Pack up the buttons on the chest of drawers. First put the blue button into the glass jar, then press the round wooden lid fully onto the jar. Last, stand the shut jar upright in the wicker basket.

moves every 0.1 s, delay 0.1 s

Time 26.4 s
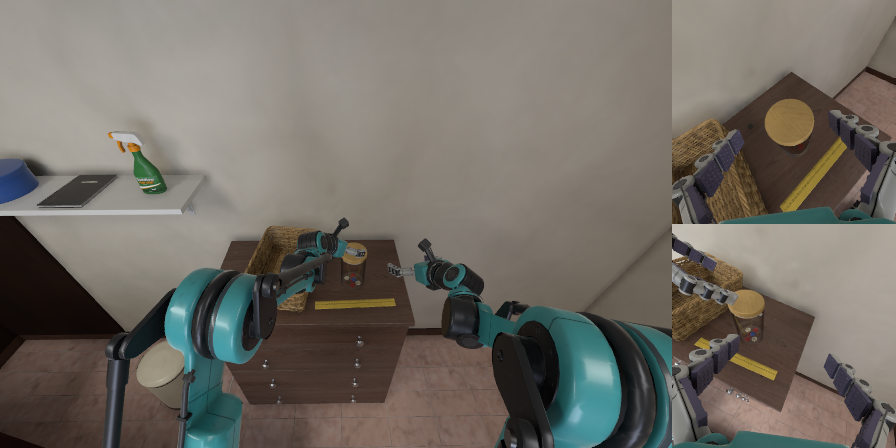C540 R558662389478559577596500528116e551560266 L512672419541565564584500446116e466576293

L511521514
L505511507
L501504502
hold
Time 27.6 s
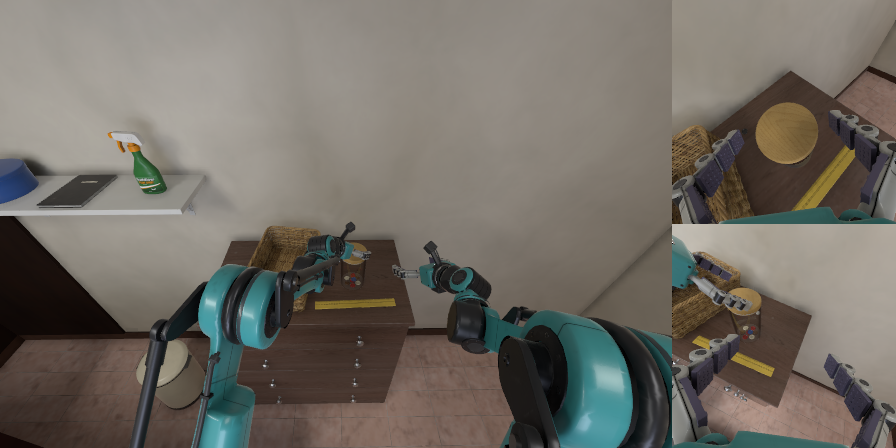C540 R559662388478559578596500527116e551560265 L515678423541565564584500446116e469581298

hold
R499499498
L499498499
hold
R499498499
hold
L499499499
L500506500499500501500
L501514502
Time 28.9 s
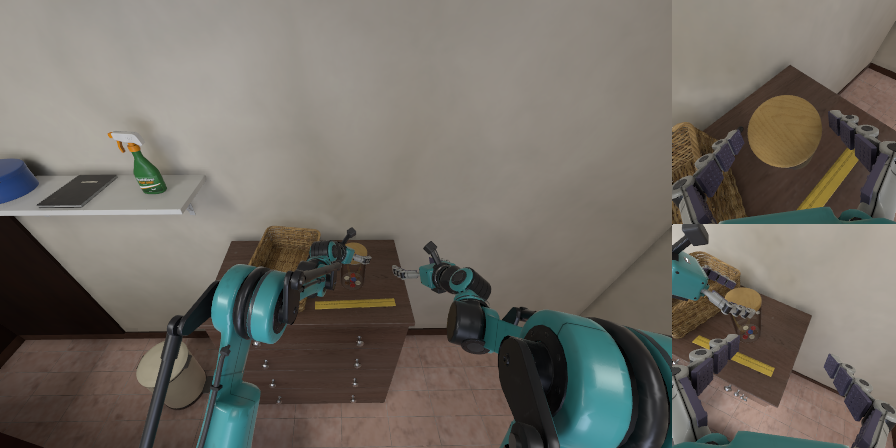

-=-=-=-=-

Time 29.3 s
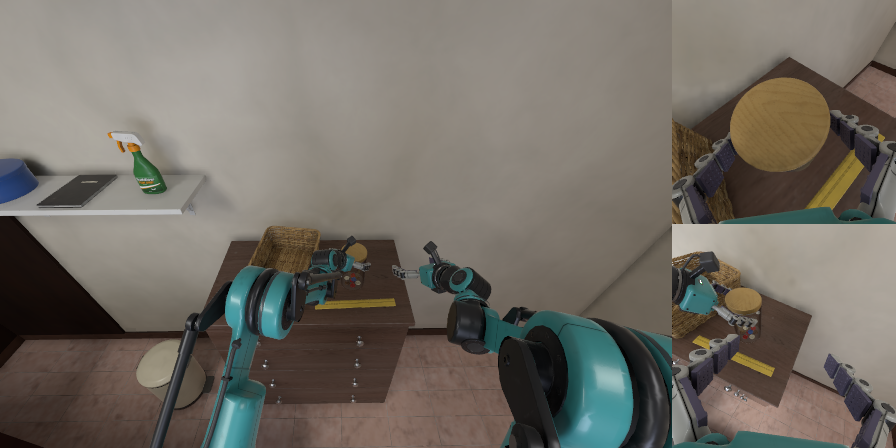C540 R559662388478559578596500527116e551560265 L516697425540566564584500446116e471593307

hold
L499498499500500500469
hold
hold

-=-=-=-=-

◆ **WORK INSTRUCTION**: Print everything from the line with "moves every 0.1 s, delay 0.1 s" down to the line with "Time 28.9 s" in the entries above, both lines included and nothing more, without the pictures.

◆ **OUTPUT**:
moves every 0.1 s, delay 0.1 s

Time 26.4 s
C540 R558662389478559577596500528116e551560266 L512672419541565564584500446116e466576293

L511521514
L505511507
L501504502
hold
Time 27.6 s
C540 R559662388478559578596500527116e551560265 L515678423541565564584500446116e469581298

hold
R499499498
L499498499
hold
R499498499
hold
L499499499
L500506500499500501500
L501514502
Time 28.9 s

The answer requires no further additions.